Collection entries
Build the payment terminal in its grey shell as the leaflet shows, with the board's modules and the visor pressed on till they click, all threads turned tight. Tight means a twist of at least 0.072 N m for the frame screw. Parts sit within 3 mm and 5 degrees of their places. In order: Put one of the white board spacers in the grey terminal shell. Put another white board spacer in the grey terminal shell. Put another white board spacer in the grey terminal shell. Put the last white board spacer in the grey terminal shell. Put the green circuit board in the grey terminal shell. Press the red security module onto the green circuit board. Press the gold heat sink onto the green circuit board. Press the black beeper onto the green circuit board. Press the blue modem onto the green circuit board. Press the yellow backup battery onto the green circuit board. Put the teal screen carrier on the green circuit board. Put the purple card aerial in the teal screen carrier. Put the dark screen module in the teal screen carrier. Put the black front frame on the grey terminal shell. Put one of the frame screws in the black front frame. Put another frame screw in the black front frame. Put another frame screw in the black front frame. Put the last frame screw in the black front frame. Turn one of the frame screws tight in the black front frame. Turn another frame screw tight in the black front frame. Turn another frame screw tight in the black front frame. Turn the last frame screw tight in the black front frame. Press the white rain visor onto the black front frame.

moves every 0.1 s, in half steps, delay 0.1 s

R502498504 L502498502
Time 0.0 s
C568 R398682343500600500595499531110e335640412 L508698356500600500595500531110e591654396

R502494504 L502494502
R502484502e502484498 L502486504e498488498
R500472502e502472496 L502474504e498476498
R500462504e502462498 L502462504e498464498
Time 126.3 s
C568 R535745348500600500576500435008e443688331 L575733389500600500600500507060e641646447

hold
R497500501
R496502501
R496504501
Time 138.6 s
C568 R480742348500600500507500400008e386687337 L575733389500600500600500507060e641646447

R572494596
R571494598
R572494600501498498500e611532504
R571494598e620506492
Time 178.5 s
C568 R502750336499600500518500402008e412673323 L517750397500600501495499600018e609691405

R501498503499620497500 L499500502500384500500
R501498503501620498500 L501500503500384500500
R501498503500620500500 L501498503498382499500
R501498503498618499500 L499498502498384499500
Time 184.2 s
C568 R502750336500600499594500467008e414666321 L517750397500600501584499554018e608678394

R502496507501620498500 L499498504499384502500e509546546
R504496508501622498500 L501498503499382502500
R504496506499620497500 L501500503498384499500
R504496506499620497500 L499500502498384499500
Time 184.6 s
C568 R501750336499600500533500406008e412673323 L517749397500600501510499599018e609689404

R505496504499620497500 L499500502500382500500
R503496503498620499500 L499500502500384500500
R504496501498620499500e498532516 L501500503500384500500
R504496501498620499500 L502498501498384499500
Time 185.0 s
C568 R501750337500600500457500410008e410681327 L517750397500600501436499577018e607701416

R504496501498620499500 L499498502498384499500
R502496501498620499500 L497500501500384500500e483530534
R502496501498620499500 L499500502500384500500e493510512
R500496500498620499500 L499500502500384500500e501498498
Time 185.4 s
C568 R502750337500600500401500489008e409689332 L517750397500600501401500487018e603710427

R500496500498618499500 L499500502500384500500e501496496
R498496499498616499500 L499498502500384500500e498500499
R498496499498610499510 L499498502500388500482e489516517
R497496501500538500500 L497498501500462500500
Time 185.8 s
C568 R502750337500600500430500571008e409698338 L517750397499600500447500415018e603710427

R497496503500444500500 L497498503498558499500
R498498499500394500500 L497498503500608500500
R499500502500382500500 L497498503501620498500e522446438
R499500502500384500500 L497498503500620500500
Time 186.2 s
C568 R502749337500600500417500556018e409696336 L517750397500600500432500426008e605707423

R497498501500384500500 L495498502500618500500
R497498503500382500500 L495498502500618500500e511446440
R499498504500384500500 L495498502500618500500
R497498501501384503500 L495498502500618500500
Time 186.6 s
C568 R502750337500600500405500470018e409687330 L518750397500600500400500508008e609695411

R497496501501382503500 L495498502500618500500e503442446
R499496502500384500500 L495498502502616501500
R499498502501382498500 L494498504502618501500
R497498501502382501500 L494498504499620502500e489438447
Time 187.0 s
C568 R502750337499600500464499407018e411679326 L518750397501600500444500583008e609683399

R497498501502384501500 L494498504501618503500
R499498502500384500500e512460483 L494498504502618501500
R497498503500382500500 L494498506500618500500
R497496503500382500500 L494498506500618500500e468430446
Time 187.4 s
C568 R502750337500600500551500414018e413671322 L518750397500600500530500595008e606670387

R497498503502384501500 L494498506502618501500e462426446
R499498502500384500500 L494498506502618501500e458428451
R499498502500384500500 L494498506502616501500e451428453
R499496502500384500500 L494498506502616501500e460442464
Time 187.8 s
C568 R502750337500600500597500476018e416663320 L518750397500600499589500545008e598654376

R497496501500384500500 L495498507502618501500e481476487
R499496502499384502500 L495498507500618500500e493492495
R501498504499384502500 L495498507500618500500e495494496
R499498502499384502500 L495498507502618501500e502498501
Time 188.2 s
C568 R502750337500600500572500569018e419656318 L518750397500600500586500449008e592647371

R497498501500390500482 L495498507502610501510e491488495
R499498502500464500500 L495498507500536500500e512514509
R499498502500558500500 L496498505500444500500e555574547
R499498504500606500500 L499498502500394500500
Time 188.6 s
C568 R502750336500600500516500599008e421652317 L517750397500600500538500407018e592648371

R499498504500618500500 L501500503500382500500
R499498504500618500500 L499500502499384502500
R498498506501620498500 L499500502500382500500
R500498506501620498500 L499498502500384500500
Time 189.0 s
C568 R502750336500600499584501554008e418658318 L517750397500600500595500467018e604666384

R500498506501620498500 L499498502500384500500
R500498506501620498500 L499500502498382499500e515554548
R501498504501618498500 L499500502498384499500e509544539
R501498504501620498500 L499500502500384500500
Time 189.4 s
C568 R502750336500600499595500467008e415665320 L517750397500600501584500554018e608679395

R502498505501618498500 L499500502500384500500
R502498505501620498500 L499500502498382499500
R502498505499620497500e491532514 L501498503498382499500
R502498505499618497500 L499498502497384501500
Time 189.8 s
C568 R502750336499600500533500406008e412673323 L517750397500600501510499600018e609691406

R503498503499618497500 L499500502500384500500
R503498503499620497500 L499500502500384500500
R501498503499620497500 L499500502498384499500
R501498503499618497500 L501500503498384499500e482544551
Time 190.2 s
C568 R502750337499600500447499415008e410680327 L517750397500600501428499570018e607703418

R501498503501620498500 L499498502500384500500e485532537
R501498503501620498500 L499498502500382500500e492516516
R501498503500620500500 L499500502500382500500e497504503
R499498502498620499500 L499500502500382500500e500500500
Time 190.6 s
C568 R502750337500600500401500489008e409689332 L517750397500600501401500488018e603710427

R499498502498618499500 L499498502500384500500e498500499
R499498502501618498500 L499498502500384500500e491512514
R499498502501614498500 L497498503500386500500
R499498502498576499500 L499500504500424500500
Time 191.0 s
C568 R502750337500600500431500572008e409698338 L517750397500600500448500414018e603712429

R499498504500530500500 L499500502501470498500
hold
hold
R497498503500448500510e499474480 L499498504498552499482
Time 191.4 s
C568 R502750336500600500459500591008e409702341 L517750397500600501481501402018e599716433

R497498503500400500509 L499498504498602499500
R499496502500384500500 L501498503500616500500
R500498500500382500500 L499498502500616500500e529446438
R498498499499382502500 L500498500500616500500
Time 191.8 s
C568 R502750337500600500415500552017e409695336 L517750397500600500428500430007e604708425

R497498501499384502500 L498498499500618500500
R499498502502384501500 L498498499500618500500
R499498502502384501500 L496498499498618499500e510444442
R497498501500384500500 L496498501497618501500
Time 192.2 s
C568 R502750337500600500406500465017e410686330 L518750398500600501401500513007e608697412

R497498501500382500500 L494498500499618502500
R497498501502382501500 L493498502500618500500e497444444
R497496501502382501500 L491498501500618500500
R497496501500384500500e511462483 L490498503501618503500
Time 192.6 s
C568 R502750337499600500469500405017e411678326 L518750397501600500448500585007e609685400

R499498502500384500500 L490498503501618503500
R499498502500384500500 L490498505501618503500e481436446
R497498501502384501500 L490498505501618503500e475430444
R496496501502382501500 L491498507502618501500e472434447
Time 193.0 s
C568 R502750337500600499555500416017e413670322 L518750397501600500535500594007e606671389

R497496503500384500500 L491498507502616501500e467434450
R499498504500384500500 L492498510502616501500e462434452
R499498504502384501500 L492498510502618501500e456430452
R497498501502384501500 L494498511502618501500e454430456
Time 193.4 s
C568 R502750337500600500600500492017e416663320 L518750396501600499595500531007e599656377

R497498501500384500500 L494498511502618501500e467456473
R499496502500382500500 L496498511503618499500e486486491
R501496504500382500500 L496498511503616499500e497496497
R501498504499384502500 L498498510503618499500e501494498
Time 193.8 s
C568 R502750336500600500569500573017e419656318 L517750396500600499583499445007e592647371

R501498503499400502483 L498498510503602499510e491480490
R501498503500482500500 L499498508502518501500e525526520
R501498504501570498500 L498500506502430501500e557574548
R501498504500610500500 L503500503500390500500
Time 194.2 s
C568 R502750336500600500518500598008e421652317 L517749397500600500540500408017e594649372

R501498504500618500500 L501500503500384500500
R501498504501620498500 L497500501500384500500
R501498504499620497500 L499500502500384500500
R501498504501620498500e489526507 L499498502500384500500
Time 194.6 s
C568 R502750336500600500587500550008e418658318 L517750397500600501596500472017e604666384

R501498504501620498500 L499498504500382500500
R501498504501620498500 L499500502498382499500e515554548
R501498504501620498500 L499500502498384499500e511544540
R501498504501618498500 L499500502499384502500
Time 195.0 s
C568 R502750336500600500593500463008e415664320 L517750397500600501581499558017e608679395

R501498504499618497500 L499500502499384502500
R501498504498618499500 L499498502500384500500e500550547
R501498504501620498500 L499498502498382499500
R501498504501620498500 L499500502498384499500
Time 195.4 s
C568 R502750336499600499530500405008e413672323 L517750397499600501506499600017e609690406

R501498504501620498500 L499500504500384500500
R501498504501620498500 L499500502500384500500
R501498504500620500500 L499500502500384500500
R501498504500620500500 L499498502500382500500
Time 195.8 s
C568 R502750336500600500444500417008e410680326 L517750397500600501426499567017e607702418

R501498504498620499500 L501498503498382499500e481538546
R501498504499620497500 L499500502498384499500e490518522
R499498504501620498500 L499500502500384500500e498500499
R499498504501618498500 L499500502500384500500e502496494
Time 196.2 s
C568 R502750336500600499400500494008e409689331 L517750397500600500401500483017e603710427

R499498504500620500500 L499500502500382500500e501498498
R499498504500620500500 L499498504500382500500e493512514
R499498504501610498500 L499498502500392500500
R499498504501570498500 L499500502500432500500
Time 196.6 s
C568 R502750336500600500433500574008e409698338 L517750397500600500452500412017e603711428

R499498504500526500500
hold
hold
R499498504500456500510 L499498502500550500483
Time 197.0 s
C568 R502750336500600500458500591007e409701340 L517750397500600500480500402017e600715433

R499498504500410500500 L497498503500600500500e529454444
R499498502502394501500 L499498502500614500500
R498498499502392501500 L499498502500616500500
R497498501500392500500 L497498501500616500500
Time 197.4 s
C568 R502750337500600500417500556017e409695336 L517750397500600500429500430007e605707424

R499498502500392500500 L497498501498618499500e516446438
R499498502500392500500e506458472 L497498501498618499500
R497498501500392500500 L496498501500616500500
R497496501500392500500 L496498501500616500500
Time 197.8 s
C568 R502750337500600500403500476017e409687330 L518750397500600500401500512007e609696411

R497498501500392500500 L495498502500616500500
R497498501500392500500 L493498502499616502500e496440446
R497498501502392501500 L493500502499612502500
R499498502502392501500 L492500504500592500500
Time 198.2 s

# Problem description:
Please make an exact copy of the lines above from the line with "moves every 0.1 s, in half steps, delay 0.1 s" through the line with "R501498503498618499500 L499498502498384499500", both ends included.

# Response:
moves every 0.1 s, in half steps, delay 0.1 s

R502498504 L502498502
Time 0.0 s
C568 R398682343500600500595499531110e335640412 L508698356500600500595500531110e591654396

R502494504 L502494502
R502484502e502484498 L502486504e498488498
R500472502e502472496 L502474504e498476498
R500462504e502462498 L502462504e498464498
Time 126.3 s
C568 R535745348500600500576500435008e443688331 L575733389500600500600500507060e641646447

hold
R497500501
R496502501
R496504501
Time 138.6 s
C568 R480742348500600500507500400008e386687337 L575733389500600500600500507060e641646447

R572494596
R571494598
R572494600501498498500e611532504
R571494598e620506492
Time 178.5 s
C568 R502750336499600500518500402008e412673323 L517750397500600501495499600018e609691405

R501498503499620497500 L499500502500384500500
R501498503501620498500 L501500503500384500500
R501498503500620500500 L501498503498382499500
R501498503498618499500 L499498502498384499500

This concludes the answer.